M\"uller, Ivo F. Sbalzarini
- Abstract summary: We present STENCIL-NET, an artificial neural network architecture for data-driven learning of problem- and resolution-specific local discretizations of nonlinear PDEs.
Knowing the actual PDE is not necessary, as solution data is sufficient to train the network to learn the discrete operators.
A once-trained STENCIL-NET model can be used to predict solutions of the PDE on larger domains and for longer times than it was trained for.

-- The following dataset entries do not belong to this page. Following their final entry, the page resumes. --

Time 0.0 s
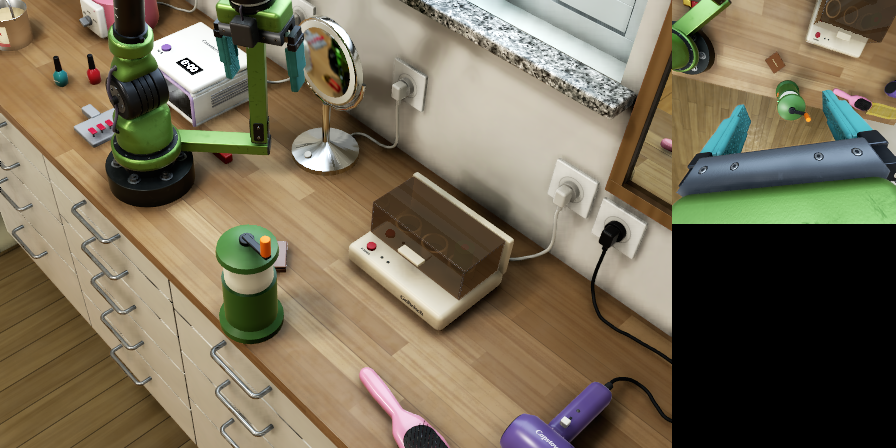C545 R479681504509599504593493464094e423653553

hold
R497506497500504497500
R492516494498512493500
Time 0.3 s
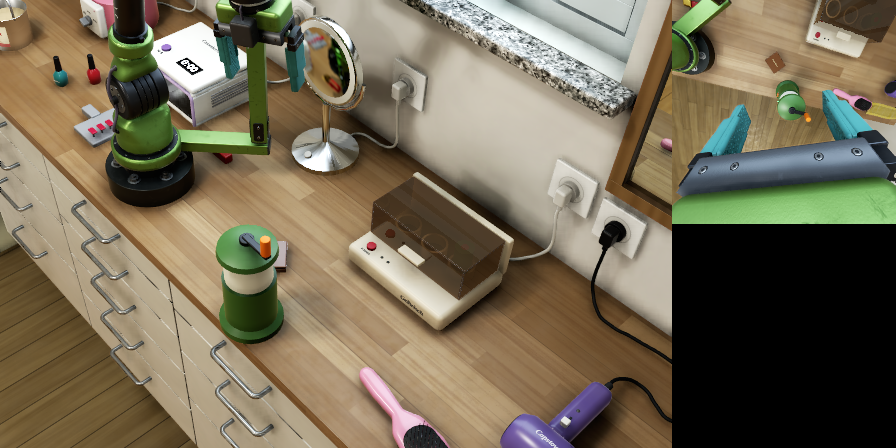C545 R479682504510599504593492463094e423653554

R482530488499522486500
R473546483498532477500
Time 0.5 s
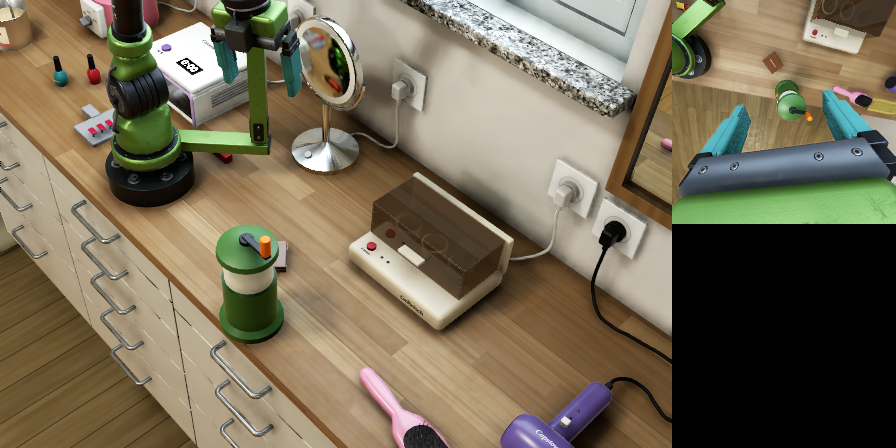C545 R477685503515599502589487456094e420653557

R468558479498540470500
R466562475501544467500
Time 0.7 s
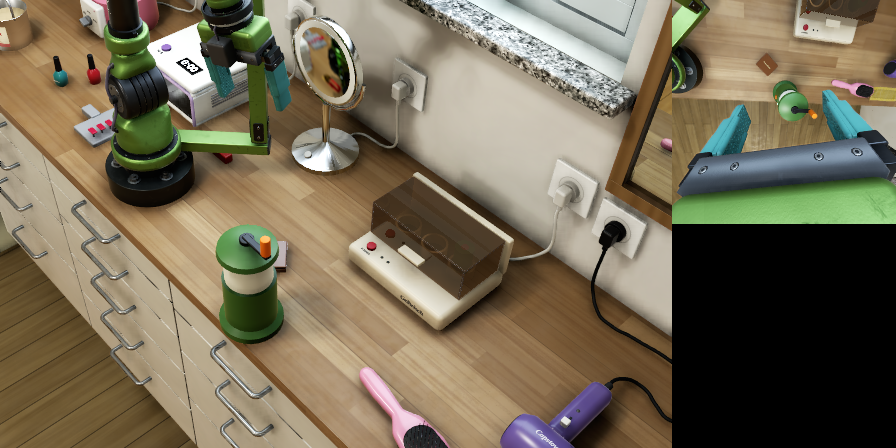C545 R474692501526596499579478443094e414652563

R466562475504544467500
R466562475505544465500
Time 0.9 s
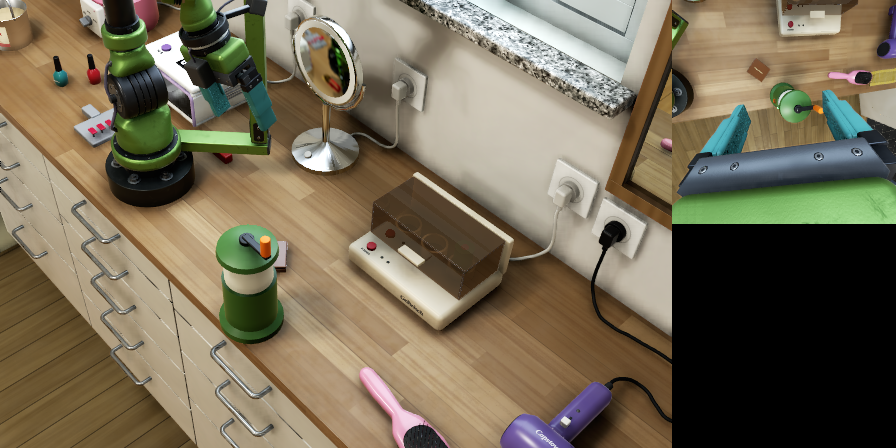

- Score: 2.362412515574206
- License: http://creativecommons.org/licenses/by-nc-nd/4.0/
- Abstract: Numerical methods for approximately solving partial differential equations
(PDE) are at the core of scientific computing. Often, this requires
high-resolution or adaptive discretization grids to capture relevant
spatio-temporal features in the PDE solution, e.g., in applications like
turbulence, combustion, and shock propagation. Numerical approximation also
requires knowing the PDE in order to construct problem-specific
discretizations. Systematically deriving such solution-adaptive discrete
operators, however, is a current challenge. Here we present STENCIL-NET, an
artificial neural network architecture for data-driven learning of problem- and
resolution-specific local discretizations of nonlinear PDEs. STENCIL-NET
achieves numerically stable discretization of the operators in an unknown
nonlinear PDE by spatially and temporally adaptive parametric pooling on
regular Cartesian grids, and by incorporating knowledge about discrete time
integration. Knowing the actual PDE is not necessary, as solution data is
sufficient to train the network to learn the discrete operators. A once-trained
STENCIL-NET model can be used to predict solutions of the PDE on larger spatial
domains and for longer times than it was trained for, hence addressing the
problem of PDE-constrained extrapolation from data. To support this claim, we
present numerical experiments on long-term forecasting of chaotic PDE solutions
on coarse spatio-temporal grids. We also quantify the speed-up achieved by
substituting base-line numerical methods with equation-free STENCIL-NET
predictions on coarser grids with little compromise on accuracy.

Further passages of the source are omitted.